Bush Budgies will mostly eat small seed, often without dehusking it. In captivity, a good quality Budgie seed mix should be made available at all times. Greens are very important during the breeding season, especially when there are young in the nest. During the latter part of winter and early spring, when chickweed is available, Bush Budgies will gorge on it to keep the chicks’ crops full. Feeding chickweed increases the survival rate. Chickweed is an excellent source of vitamins and minerals that encourages breeding. They will continuously breed with every chick fledging while chickweed is available.

When chickweed wasn’t available, we provided lettuce and celery, but found when some young birds fledged they were very poor flyers.

This possibly resulted from feeding too much lettuce that contains a large concentration of Vitamin B6–causing a loss of balance and subsequent injuries affecting their ability to fly and perch. To rectify this problem, we substituted diced cucumber and apple for the lettuce.

Housing: Bush Budgerigars

Aviary size requirements to house this small parrot depend on the colony size.

We keep our five breeding pairs in a small conventional aviary, measuring 3m x 1.2m x 2m high. The roof area is fully covered to protect the nest boxes. Only the front of the flight is entirely open.

Numerous small branches and perches, positioned at different heights throughout the aviary, allow exercise and sufficient perching space. Small rectangle nest boxes, measuring 25cm x 12.5cm x 12.5cm, with an inspection door/lid on the top, are positioned on both ends of the flight.

Wood shavings used as nesting material need to be replaced at the end of the breeding season. Despite their size, Bush Budgerigars are aggressive and possessive of nest boxes if housed with other species.

How to Breed Bush Budgerigars

Sourcing Bush Budgies for breeding is relatively easy these days compared with the mid-1990s when it was common for pairs to fetch over $170. Sexing can be done visually by the nose colour when they are only a couple months old. Budgerigars are sexually mature at just three months of age and pair for life.

The best way to breed them in captivity is in a colony consisting of an equal number of unrelated young females and males.

Rule No.1 is always provide a couple more nests than pairs in the flight to eradicate squabbling between males. It doesn’t seem to matter if nest boxes are only 5cm apart, the pairs tolerate each other.

When Bush Budgies are in captivity on a good diet, they will breed at any time of the year but more so from August– December. In the wild, breeding depends solely on rainfall events and availability of seeded grasses. Four to six eggs are laid in a little over a week and incubated by the female for 18 days. Both parents share the duty of feeding their young. Chicks fl edge at 35 days and within a few days learn to fend for themselves. Bush Budgies are not common as pets but if the young can be taken for handrearing two weeks prior to fledging, they make good pets and mimic different sounds and voices.


Bush Budgerigars are the most endearing of Australian parrot species.

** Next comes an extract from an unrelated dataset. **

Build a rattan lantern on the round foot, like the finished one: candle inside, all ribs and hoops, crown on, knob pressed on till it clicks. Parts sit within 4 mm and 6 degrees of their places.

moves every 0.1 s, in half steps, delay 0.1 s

When they were exported to the UK many years ago, they were developed into mutations, some far away from the diminutive original gene.

In the wild, this true bush dweller makes the most of favourable weather conditions. Survival depends solely on rainfall events in arid parts of Australia, with a short window of opportunity to breed. The results of drought conditions are a breeding failure. As a pet, it is a relatively easy to keep small parrot, providing it is not housed in the same aviary with other parrot species.